At one point in my rather varied list of jobs to fill in while unemployed I found myself employed in a family owned machine shop. I reproduced drafted copies of gear drawings and specifications from previously made orders for the guys in the shop to manufacture the gear orders. I got a real education on just how gears and similar ‘small’ parts are made and I picked up a few skills that have helped me over the years in maintaining my own firearms and tools. This shop did not have any CNC machines but could make any, and I mean any, size gear from less than an inch in diameter to twelve to twenty foot diameter gears. In fact the larger gears, such as gears for elevators of all types, was what they built their reputation on. Can anyone think of any machine that does not have gears? They are like ball bearings and things don’t run unless the gears and ball bearings are present. Without those two elements a society will find itself in a pre-Industrial Revolution setting very quickly. Naturally the ‘stock up on ball bearings’ thought comes to mind. But the material heart of their shop was the type of machinery they used to manufacture the gears and the materials for their manufacture. I found out that material for gears are as varied as you could get and some material is down right surprising. Gears are made from steel, which comes to mind at once, but other materials have properties that will extend the life of the gear or of the equipment that it is used in. Gear materials range from the obligatory stainless steel to cast iron, bronze, brass, nylon (even large nylon gears), and some high tech polymers along with high tech alloys, aircraft grade aluminum, Bakelite (you’d be amazed just how hard and durable this ‘primitive’ plastic is and Masonite and compressed textile material. Each material type has it’s place as does the type of gear and usually if a Bakelite gear is replaced with nylon or soft steel that machine that uses the gear will have it’s life span greatly diminished. The exact gear type and the material it’s made from are critical. Depending on the application of the gear there may be some ‘wiggle room’ in material selection but that is the not the usual rule.
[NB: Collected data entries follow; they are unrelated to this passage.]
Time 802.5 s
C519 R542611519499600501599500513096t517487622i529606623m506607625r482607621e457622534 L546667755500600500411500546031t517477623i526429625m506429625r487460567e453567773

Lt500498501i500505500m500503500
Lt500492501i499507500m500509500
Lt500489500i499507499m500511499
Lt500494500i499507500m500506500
Now to the machinery used. Their shop was founded in the 1920s or so; I just don’t remember the exact year. But what I do remember is that the gear cutting machines were brought over from the USSR not long after the revolution! This equipment was being sold as surplus out of the USSR. The engineers were brought along as part of the contract and there was an interpreter to work with the owner and his shop crew to help set up and learn how to properly operate this specialized equipment. The interpreter was also the ‘political officer’ who was there to make sure that no one decided to defect. That produced a surreal atmosphere. A lot of the cast labels, etc. on the machines were in Russian and later plates with the English translation were installed after the machinery was installed and tested. The critical gauges were in numerals, which math is an international language. The process took a month or so to bring the shop online. Most of the machines had been belt driven, not electric motor driven and the pulleys, etc. had been removed and the electric motor attached when the equipment was setup. The shop retained the pulley systems in a warehouse. The dates of the machine’s manufacture in the USSR ranged from the middle to late 1800s, and had been refitted to original specs before being sold. The gear cutting equipment had been in shop maintained since being manufactured and never, ever, stopped. Some gears had to take a couple weeks to manufacture on these machines because of the size of the gear and or the hardness of the steel the gears had to be made from.

To illustrate the durability of this 19th Century equipment, the gear machines were often set up to run 24/7 to cut the large-sized gears, which are slowly cut and often would be left cutting over weekends. The operator only had to come in to clear away the cuttings and fill the cutting fluid tanks to safe levels and make sure the cast metal didn’t have any voids in it which would compromise the integrity of the gear. Of course if a void showed, which from time to time happens, the process was stopped and a new gear blank replaced and cutting began anew. The initial construction of these gear cutters was the most amazing quality and durability I have ever seen. All the chassis, if that is the proper term, were huge castings, and then the rest was machined by even larger machinery. The cutting accuracy of the USSR-made industrial machines was only surpassed when computerized machinery became the standard. The designers and builders had a quality control that could rival any other country for the same type of equipment. To give a size comparison to the scope of the gear size this equipment could cut; the company was approached by the Department of Defense in the 1980s to manufacture the drive sprockets for the then-new M1 Abrams tank. There were only a handful of companies in the U.S. that had the capacity to be a subcontractor for the making of the drive sprockets and maintain a high level of quality control. And even though the company stood to make a lot of money, the owner declined the offer because he did not want the government to come in and tell him how things were to be done. Apparently their would have been a government bureaucrat hovering about and sticking his nose into every aspect of the operation of the company, even into areas not directly related to the drive sprocket manufacture. And since the contract would have been on a defense project the security would have been very restrictive on the movements of the employees. I thought it would have been a real irony to have the US main battle tank components manufactured not only on machinery from the late 19th Century but also from the Soviet Union!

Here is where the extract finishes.